Good afternoon, my name is Javier Louro, I’m from the Hospital del Mar Medical Research Institute which is placed in Barcelona. This work is a collaboration between my centre and the BreastScreen Norway, which is the national screening programme in Norway. It’s part of my PhD that I did last year but due to COVID we had to delay the collaboration and finally this work is going to be ended later than my PhD.
So, briefly, this work, to put you all a little bit in context, is in order to improve the risk-benefit balance of breast cancer screening that has been a little bit controversial in the last years. Some studies in the last decade have proposed personalised screening strategies based on each woman’s individual breast cancer risk. For this reason, in 2019 there was a group of experts in the European Conference on Personalised Early Detection and Prevention, which was called ENVISION, in Austria, which stated that there was a need in Europe to develop breast cancer risk prediction models based on data from large-scale cohorts and including risk factors and where there is easily obtainable screening participation.
So in this context the main aim of this collaboration was to develop a breast cancer risk prediction model with information from women attending this BreastScreen Norway, the screening programme for Norway, in order to have a tool to identify which are at the higher or lower risk and to personalise the breast cancer screening. We used the information of 57,000 women that were screened in four counties of BreastScreen Norway, the four counties that had systematically collected information on breast density between 2007 and 2019. We followed up then to early 2022 to have three years of follow-up.

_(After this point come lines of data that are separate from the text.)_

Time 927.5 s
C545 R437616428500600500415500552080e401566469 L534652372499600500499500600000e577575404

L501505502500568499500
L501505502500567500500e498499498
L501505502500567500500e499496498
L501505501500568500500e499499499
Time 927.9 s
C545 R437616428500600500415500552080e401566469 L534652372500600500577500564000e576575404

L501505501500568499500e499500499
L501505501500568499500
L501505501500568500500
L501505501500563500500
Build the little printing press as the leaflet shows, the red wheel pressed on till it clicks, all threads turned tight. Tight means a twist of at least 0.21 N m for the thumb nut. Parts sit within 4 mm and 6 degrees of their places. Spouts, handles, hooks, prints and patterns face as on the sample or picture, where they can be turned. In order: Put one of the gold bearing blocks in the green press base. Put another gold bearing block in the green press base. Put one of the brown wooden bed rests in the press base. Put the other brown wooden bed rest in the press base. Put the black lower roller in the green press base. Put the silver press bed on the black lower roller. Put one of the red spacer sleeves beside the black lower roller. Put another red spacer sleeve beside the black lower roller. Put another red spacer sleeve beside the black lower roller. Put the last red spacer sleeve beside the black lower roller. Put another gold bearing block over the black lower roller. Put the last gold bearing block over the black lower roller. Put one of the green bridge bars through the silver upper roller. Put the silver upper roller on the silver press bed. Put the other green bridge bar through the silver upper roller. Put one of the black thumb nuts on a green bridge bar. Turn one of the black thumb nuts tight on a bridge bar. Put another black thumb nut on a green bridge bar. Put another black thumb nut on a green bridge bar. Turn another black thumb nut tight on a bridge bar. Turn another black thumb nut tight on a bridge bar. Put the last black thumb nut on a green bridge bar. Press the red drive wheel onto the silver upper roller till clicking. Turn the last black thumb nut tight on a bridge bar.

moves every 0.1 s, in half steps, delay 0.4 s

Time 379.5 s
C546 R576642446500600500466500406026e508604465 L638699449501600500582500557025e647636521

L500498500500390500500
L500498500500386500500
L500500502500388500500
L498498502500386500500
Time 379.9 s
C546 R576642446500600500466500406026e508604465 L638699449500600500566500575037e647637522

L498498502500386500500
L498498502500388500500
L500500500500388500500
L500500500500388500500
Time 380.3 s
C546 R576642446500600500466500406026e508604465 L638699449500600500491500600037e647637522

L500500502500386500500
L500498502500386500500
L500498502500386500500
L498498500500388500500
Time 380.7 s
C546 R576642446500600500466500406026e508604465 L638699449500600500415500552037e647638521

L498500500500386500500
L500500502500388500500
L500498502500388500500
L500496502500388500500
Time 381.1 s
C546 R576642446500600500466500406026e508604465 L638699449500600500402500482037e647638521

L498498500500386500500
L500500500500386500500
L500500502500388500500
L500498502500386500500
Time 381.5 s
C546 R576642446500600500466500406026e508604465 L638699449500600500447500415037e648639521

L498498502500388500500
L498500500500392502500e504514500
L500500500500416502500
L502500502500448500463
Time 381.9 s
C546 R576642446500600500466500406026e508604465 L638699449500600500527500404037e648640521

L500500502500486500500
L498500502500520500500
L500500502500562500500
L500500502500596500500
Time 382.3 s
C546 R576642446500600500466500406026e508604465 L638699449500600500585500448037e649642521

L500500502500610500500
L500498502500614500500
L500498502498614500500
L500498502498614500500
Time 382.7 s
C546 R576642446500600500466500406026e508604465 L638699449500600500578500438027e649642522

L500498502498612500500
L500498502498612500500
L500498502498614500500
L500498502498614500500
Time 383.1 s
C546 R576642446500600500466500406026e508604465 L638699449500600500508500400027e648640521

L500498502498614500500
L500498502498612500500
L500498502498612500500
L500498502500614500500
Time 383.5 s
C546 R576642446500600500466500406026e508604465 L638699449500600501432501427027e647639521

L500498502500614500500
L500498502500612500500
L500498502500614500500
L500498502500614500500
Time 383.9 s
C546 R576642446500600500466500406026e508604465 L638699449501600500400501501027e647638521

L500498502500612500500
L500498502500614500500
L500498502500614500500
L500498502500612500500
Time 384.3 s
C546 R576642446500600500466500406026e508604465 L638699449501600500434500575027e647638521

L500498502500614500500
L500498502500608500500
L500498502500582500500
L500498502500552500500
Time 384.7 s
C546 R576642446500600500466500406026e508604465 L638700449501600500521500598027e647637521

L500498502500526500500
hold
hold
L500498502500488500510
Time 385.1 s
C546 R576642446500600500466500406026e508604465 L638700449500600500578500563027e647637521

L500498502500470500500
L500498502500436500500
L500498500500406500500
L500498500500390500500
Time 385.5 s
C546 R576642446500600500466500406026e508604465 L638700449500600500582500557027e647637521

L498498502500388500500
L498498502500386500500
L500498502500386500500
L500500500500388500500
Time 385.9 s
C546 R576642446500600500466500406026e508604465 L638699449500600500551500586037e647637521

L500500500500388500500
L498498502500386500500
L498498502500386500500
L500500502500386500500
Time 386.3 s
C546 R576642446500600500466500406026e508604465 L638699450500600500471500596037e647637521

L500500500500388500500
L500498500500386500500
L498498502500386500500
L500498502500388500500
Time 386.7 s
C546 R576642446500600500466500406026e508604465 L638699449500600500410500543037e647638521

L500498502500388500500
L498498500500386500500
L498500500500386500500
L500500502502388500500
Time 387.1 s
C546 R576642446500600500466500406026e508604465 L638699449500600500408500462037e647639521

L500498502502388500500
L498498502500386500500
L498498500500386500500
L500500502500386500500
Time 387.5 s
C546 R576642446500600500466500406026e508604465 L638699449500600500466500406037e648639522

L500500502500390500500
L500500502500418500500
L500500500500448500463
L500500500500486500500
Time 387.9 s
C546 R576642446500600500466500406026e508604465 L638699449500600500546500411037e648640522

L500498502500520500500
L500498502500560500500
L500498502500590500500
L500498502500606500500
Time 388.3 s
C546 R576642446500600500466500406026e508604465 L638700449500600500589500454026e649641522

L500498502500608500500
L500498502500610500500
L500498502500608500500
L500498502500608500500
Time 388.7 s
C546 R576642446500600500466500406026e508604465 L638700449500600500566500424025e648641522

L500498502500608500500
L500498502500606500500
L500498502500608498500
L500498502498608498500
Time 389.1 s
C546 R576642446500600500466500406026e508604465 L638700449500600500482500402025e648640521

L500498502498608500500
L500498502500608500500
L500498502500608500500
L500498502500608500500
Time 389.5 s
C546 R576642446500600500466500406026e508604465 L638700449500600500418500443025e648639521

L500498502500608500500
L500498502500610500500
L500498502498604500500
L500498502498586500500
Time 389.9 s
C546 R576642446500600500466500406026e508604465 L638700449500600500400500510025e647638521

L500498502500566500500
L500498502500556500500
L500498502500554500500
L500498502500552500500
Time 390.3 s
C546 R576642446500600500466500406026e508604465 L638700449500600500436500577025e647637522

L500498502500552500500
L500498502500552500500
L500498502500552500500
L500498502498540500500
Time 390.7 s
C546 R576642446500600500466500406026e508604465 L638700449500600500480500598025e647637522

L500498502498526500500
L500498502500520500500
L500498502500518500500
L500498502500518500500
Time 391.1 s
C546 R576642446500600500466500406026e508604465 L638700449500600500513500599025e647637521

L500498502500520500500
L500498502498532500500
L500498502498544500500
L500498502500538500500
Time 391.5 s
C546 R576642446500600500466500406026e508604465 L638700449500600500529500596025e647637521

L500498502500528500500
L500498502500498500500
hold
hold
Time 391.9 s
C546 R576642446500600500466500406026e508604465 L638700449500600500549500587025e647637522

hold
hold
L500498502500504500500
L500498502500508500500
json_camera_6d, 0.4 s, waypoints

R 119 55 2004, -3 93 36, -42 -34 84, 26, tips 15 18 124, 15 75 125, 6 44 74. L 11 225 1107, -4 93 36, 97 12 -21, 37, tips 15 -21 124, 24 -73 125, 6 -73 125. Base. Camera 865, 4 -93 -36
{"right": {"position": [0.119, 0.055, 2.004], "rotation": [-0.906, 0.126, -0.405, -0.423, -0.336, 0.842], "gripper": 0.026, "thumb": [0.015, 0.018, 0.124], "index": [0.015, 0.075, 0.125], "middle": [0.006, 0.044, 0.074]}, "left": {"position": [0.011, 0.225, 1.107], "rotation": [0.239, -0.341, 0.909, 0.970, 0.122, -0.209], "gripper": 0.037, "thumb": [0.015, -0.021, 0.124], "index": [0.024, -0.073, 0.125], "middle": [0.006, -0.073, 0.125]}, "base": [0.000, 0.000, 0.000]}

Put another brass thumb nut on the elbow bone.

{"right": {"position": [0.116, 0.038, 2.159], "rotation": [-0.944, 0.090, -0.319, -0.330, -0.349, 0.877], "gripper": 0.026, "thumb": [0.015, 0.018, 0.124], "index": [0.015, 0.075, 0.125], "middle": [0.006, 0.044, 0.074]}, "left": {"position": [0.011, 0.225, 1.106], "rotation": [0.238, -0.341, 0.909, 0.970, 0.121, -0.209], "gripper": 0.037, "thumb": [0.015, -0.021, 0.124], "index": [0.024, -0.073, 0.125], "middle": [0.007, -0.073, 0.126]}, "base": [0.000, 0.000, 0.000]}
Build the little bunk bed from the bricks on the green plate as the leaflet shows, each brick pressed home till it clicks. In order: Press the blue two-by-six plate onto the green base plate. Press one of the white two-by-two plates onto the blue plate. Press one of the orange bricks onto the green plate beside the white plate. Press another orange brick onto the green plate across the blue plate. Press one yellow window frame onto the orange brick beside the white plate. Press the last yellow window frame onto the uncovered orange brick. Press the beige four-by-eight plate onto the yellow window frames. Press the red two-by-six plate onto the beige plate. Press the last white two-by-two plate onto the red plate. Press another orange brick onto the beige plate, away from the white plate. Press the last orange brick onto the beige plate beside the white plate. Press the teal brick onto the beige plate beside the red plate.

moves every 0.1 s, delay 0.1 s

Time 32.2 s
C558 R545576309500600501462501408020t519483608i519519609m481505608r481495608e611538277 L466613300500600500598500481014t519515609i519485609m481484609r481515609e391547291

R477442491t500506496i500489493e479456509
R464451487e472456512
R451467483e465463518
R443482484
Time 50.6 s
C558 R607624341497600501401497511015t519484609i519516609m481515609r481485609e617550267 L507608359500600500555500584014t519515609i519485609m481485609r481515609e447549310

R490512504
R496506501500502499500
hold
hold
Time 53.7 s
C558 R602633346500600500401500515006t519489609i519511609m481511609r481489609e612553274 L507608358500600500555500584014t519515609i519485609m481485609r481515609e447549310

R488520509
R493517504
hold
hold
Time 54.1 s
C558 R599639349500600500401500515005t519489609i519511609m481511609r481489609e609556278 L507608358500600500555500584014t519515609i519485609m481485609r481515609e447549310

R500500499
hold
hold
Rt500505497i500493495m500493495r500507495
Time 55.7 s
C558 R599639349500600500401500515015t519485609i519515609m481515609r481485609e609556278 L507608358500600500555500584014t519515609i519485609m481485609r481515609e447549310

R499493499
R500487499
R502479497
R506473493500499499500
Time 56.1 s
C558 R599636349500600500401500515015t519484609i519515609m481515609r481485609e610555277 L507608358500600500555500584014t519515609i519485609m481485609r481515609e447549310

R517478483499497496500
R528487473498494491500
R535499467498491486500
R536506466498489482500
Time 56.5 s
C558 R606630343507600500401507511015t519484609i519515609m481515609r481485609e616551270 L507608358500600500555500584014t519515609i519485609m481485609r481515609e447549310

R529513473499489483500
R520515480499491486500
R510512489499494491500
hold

This screening programme, the BreastScreen Norway, is a well-established programme; it has 76% participation which is more than that considered high by the European guidelines. We had a total of 180,000 mammograms of these women. So we used a statistical model that is called a partly conditional Cox regression model to obtain the hazard ratios of the different risk factors. We finally identified age, body mass index, mammographic density, family history of breast cancer, benign breast disease, alcohol intake and hormone replacement therapy as factors that confer a higher risk of breast cancer and age at menarche, exercise and pregnancy as protective factors.
With all these factors we gave this mathematical tool that more or less calculated the four-year risk of developing a breast cancer of a woman based on her individual characteristics. Then we used it in our cohort to see more or less how was the distribution of this risk. We found that the risk varied between 0.2%, which is pretty low, to 7.4%, which is really high, that showed us that there are real differences between the risk of all these women. The quartiles were 0.8, 1.1 and 1.4.
Then we used a validation methodology that is called [?] methodology with 1,003 samples to validate the statistics to the model which are the Expected-to-Observed ratio and the area under the ROC curve. The Expected-to-Observed ratio was 1.1 so it showed that the model slightly overestimated the risk but it was a really good confirmation of the model. Then the area under the ROC curve was 63% which is similar for the models that are being used in breast cancer because in breast cancer the area under the ROC curve is always low because it’s hard to predict which women… We have to remember that these are asymptomatic women, it’s hard to predict which ones are going to develop a breast cancer in four years or which won’t. Then we plotted the effect of these variables to see which ones had a higher effect on the model. We found that breast density was the one that had the highest effect but all of them had some effect. More or less that was all.
Now we have the tool so more or less the conclusion of this work is that we designed, we created and we validated this risk prediction model that can be used to estimate the breast cancer risk in every woman participating in BreastScreen Norway. If we want to use it in another context we should have to calibrate it with the incidence of the other countries but we designed it just for Norway.
This model can be key in the future for designing risk-based personalised strategies in order to improve this risk-benefit balance of breast cancer screening.
Anything you’d like to add?
This study, for just itself, doesn’t change what is the paradigm right now of breast cancer screening but it’s important to take it into account in the future. Right now to move from the actual breast cancer screening to the personalised screening strategies is important but we have to do it carefully because it has an impact, an ethical issue, because you are going to offer the women with low risk less screening than the women with high risk and this can have consequences. So we have to be sure that these women are effectively at a low risk and that it is effective, that it improves the effectiveness of the screening. But there are some clinical trials right now, at least within the United States and Europe which we are working with that are going to, in the following years, prove that screening strategies improve the effectiveness of breast cancer screening.
So in that moment that we are sure that we can implement these personalised screening strategies, I think this model is the first one that is developed just with the Norwegian cohort and it has a robust methodology and good information. It can be the one that is used in Norway to do so, to estimate the risk of these women.